We next address Nordstrom's appeal from the district court's grant of summary judgment to Fireman's in the declaratory-judgment action on the ground that Nordstrom's failure to move for leave to file a supplemental complaint discharged Fireman's from any obligation it might have had to Nordstrom based on the Miller-Shugart settlement agreement. A motion for summary judgment will be granted when there are no genuine issues of material fact and a party is entitled to judgment as a matter of law. Fabio v. Bellomo, 504 N.W.2d 758, 761 (Minn.1993).
Declaratory judgment is available to resolve the issue of whether insurance coverage is available to indemnify an insured. See State v. Joseph, 636 N.W.2d 322, 329 (Minn.2001) (holding that earlier declaratory judgment barred relitigation of coverage issue in later garnishment proceeding). Because we have held that Fireman's obligation under the putative insurance policy was not discharged by operation of section 571.79(a), the summary judgment, which was based on the determination that Fireman's obligation had been fully discharged, must be reversed.
DECISION
The district court's denial of Nordstrom's motion for leave to file a supplemental complaint in the second garnishment action and its grant of summary judgment in the declaratory-judgment action are reversed, and we remand for further proceedings consistent with this opinion.
Reversed and remanded.
NOTES
[1] In the same act the legislature modified former section 571.80 and recodified it as section 571.79, paragraph (h). 2000 Minn. Laws ch. 405, §§ 20, 25.

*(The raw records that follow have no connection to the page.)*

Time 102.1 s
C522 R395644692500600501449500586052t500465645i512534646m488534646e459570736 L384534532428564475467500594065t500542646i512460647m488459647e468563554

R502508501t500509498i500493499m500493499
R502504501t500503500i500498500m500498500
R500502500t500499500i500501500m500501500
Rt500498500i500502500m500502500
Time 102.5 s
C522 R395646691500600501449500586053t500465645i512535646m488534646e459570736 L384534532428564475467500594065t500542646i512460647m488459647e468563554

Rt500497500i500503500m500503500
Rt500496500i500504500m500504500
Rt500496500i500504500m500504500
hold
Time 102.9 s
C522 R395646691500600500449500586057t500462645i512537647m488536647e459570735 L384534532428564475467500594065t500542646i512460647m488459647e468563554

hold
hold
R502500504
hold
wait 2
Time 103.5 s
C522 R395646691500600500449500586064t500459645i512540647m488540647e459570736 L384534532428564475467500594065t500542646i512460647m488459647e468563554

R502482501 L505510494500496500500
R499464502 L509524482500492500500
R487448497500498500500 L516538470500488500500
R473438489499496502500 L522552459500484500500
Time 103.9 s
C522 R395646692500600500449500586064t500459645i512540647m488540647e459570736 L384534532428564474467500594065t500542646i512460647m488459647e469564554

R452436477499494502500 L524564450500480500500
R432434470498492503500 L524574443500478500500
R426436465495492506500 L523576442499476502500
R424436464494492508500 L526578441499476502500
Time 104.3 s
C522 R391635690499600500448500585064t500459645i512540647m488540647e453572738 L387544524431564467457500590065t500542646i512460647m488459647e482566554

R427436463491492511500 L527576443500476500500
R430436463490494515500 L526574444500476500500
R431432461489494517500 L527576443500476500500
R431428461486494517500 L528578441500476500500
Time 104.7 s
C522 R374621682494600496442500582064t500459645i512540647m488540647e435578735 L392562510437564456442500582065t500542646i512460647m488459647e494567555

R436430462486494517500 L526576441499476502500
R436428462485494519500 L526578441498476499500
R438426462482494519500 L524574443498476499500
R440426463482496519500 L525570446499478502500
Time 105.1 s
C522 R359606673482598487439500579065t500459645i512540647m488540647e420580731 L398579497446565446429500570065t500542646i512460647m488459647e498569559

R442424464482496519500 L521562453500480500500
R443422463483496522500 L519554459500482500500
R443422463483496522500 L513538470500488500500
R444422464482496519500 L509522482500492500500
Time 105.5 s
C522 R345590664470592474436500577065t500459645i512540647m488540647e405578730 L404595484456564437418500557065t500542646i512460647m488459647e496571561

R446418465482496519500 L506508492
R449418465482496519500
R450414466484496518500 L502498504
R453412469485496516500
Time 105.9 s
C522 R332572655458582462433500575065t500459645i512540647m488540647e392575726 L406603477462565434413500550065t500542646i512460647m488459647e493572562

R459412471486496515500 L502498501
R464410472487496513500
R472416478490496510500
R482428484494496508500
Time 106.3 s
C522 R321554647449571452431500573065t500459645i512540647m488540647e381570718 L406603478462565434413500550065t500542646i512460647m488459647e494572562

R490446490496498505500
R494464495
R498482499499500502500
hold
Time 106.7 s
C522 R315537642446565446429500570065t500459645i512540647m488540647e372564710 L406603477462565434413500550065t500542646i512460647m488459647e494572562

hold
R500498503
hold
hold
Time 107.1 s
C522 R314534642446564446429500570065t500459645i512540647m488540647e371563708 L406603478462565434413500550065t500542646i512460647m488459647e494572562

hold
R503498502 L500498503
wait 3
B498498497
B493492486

[2] Lynch addressed section 571.79(b), which applied, and still applies, when the garnishee discloses that it is indebted to the debtor, while this case involves paragraph 571.79(a), which applies when the garnishee discloses that it is not indebted to the debtor. Paragraphs (a) and (b) used, and still use, nearly identical language in providing that such disclosure is conclusive against the creditor and discharges any further obligation to the creditor, except to retain any non-exempt money and property that was disclosed.